In effect, DB's model of storing child IDs on the parent side stores IDs on nobody's side, because you can retrieve IDs of parents of a child with the same ease as retrieving children of a parent. That is why this approach is used when you model many-to-many relationship.
Note: Since enforcing one parent per child policy when you store parent ID on the child happens automatically, you can easily model your tree like that, while converting in-memory representation to an adjacency list for the tree.

A tree, where each node could have multiple parents

Here's a theoretical/pedantic question: imagine properties where each one could be owned by multiple others. Furthermore, from one iteration of ownership to the next, two neighboring owners could decide to partly combine ownership. For example:
territory 1, t=0: a,b,c,d
territory 2, t=0: e,f,g,h
territory 1, t=1: a,b,g,h
territory 2, t=1: g,h
That is to say, c and d no longer own property; and g and h became fat cats, so to speak.
I'm currently representing this data structure as a tree where each child could have multiple parents. My goal is to cram this into the Composite design pattern; but I'm having issues getting a conceptual footing on how the client might go back and update previous ownership without mucking up the whole structure.
My question is twofold.
Easy: What is a convenient name for this data structure such that I can google it myself?
Hard: What am I doing wrong? When I code I try to keep the mantra, "Keep it simple, Stupid," in my head, and I feel I am breaking this credo.
My question is two fold: Easy: What is a convenient name for this data
structure such that I can google it myself?
What you have here is not a tree, it is a graph. A multimap will help you here.
But any adjacency list or adjacency matrix will give you a good start.
Here is a video on adjacency matrix and list: Youtube on adjacency matrix and list
Hard: What am I doing wrong?
This is really hard to tell.
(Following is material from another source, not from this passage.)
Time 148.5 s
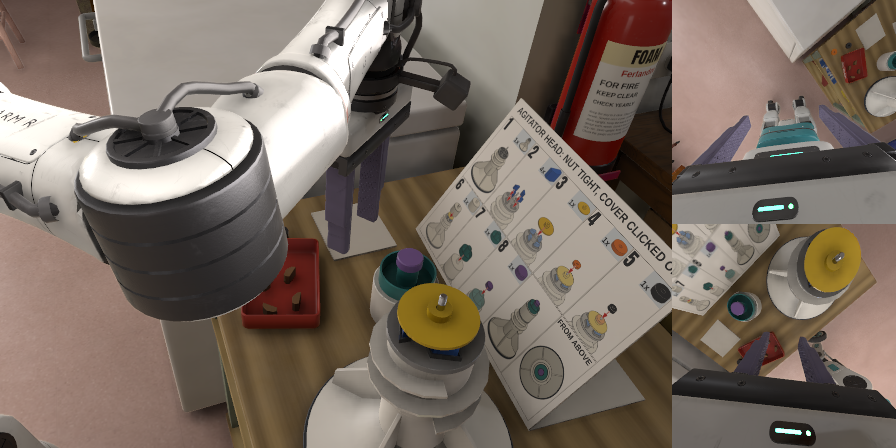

Perhaps you did not model the relationship
in a proper way. It is not that hard, given a good datastructure to start with.
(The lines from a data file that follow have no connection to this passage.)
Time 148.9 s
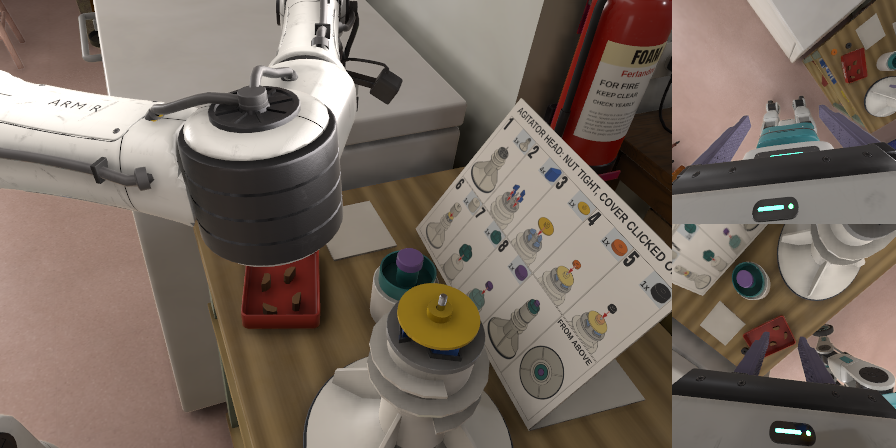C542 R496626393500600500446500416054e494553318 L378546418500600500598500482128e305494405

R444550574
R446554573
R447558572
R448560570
And, as you asked for design patterns (but you probably found out yourself),
the Composite pattern will let you model such an setting with ease.
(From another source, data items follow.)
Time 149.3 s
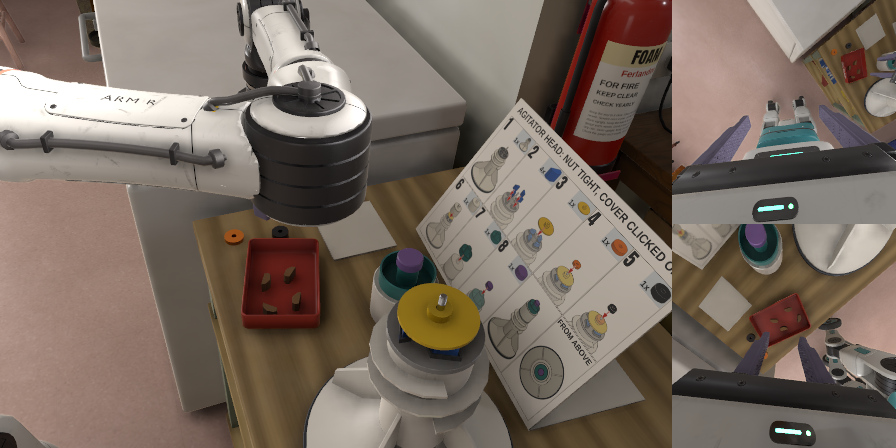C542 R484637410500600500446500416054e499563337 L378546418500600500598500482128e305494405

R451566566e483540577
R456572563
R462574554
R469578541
You have a many-to-many relationship between your owners and your territories (properties). I'm not sure what language you're working in, but this sort of thing can be easily represented and tracked in a relational database. (You'd probably want a table for each entity, and the relationship would probably require a third "junction" table. If it's necessary to be able to query "back in time", this could have some sort of "time index" column as well.)
If you are working in an object-oriented language, you might create two classes, Territory and Owner, where the Territory class has a property/member/field which is a collection of references/pointers to Owners and the Owner class has a similar collection of Territories. (One of these two collections may need to contain "weak" references depending on the language.)
In this case, some difficulty may arise if you want to be able to go back and look at the network state at some particular point earlier in time. (If this is what you need, say so and I (or someone else) can post a solution that works for that.)
I'm not sure what level of simplicity you are striving for, but in neither of these cases is updating the ownership relationships really that "hard". Maybe if you posted some code it might be easier to give you more concrete advice.
Hard to tell without more information regarding the business rules. Though I've plenty of experience designing graphs where each node could potentially have numerous parents.
A common structure is the Directed Acyclic Graph. Essential rules here are that no path through the graph can cycle back onto itself. For example take the path "A/B/C/B", this would not be valid as B repeats twice.
Valid:- "A/B/C", "D/E/C", node C has two parents E and B.
Invalid:- "A/B/C/B", node B repeats in the same path causing a cycle.